Si el arte abstracto puso en crisis a lo figurativo tanto como la discontinuidad narrativa alteró los límites del cine clásico, podemos decir que la caja china que Orson Welles entregó a Occidente con F For Fake en 1975 supuso, sin lugar a dudas, un nuevo estadio en la concepción cinematográfica moderna. Puede eso sí que de allí en adelante el fake se haya vuelto más bien un fetiche, una curiosidad en sí misma, un espectáculo de feria, un objeto curioso y cultual al que se le atribuyen consecuencias reveladoras y visionarias, las más de las veces por su gran capacidad de persuasión; aunque si bien se sirve de dichas herramientas para sostener un relato, para denunciar o hacer crisis sobre un tema determinado, sufre el riesgo latente de terminan hablando más de sus autores que de sus motivos fílmicos. El imaginativo cerebro que lo idea se posiciona en el primer plano por la mera curiosidad de su acto. Podemos decir que las estrategias del fake bien pueden responder a necesidades de establecer sentidos irónicos en torno a temas y coyunturas determinadas. Esto cuando el mero registro documental no es suficiente, o cuando la operación ficticia no logra ser enteramente verosímil a la hora de establecer las complejidades necesarias. Sin embargo la operación de Valderrama va en otra dirección, no es ni lo uno ni lo otro, sino que es tierra baldía desde el momento en que se sitúa a medio camino entre la disputa fronteriza del documental y la ficción. Más aun, las reglas del juego que su película establece están por sobre lo que solemos entender por fake o falso documental, esto al exponerse y observar y cuestionar la propia operación falsaria al tiempo que idea ficciones que lindan peligrosamente con la realidad. La línea que ha sido trazada es más bien una cuerda floja por donde transitamos con el vértigo de no saber donde esta nos llevará. Pero con la satisfacción ingrata de quien transita por territorios movedizos y confusos.

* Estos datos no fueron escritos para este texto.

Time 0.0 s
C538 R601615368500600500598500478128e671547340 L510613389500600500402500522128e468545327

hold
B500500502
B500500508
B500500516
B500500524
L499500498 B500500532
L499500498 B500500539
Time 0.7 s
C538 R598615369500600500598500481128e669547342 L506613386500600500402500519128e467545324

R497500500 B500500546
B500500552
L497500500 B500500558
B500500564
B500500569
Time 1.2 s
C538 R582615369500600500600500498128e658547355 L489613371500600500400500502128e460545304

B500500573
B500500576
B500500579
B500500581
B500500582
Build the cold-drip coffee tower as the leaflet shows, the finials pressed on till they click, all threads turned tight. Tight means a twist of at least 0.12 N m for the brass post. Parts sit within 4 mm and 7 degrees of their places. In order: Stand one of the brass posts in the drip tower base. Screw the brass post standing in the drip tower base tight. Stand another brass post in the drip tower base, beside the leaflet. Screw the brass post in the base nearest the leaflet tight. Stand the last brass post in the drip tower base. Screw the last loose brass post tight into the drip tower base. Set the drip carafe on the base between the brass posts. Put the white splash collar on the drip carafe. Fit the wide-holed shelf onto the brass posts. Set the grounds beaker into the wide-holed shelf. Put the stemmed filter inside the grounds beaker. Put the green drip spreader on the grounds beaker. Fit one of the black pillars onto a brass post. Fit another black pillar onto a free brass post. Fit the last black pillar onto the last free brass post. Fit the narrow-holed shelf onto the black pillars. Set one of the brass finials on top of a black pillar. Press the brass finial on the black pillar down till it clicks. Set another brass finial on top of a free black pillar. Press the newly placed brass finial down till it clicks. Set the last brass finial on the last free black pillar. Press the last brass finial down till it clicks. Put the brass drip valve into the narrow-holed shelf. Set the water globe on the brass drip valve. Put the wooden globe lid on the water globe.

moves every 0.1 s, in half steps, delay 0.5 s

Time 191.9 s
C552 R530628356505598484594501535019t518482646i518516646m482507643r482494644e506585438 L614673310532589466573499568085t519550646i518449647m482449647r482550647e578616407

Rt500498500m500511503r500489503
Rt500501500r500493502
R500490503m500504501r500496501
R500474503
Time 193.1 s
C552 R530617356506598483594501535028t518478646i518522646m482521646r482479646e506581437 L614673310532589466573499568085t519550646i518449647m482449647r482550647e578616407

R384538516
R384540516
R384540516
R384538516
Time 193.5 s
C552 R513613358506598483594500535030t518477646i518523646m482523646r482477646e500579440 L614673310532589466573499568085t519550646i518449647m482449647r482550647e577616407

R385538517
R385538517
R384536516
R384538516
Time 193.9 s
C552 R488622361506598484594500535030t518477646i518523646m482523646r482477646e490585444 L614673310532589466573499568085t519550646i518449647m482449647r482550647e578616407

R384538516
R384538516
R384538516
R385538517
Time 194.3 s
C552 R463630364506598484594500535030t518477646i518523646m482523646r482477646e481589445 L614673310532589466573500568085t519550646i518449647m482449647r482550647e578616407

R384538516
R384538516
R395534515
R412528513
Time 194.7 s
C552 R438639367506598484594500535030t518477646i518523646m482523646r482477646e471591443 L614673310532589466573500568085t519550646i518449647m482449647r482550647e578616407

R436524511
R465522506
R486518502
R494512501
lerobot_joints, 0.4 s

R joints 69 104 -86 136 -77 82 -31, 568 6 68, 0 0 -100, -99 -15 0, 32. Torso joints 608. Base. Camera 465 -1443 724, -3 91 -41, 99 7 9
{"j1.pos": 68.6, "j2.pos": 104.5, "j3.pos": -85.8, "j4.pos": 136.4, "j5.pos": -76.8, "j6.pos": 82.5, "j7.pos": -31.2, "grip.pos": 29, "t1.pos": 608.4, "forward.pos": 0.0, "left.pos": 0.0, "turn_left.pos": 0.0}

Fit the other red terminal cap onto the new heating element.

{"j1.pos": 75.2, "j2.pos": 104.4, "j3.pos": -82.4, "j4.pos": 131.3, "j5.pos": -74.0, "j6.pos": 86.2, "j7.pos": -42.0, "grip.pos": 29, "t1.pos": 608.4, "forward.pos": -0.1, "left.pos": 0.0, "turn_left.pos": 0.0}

Los caminos del cine y sus géneros se han venido cruzado desde hace ya bastante tiempo, esto no resulta novedad para nadie. Pero sus límites se siguen desvaneciendo, poco a poco, hasta que quizás logren diluirse por completo. De este modo nos hemos convertido en observadores que, perdidos en el espacio de la producción cinematográfica, vemos como la caverna de Platón se ha vuelto tridimensional. Sombras sobre otras sombras que cuestionan la propia idea de la experiencia en el acontecimiento mismo de la mirada. El cine incluso ya no es simplemente un problema entre lo verdadero y lo verosímil. Entre lo documental y lo ficcional se ha abierto un abanico ¿infinito? de posibilidades, de recovecos, de vetas y comisuras a través de las cuales poder penetrar y desplegar otras visiones. Porque de esto se trata finalmente el cine, de visiones que crean otros mundos. Y el cine que transita en lo márgenes de la representación resulta fascinante justamente por hacer que de lo irreal emerjan realidades, como el conejo que de pronto sale del sombrero vacío de un mago.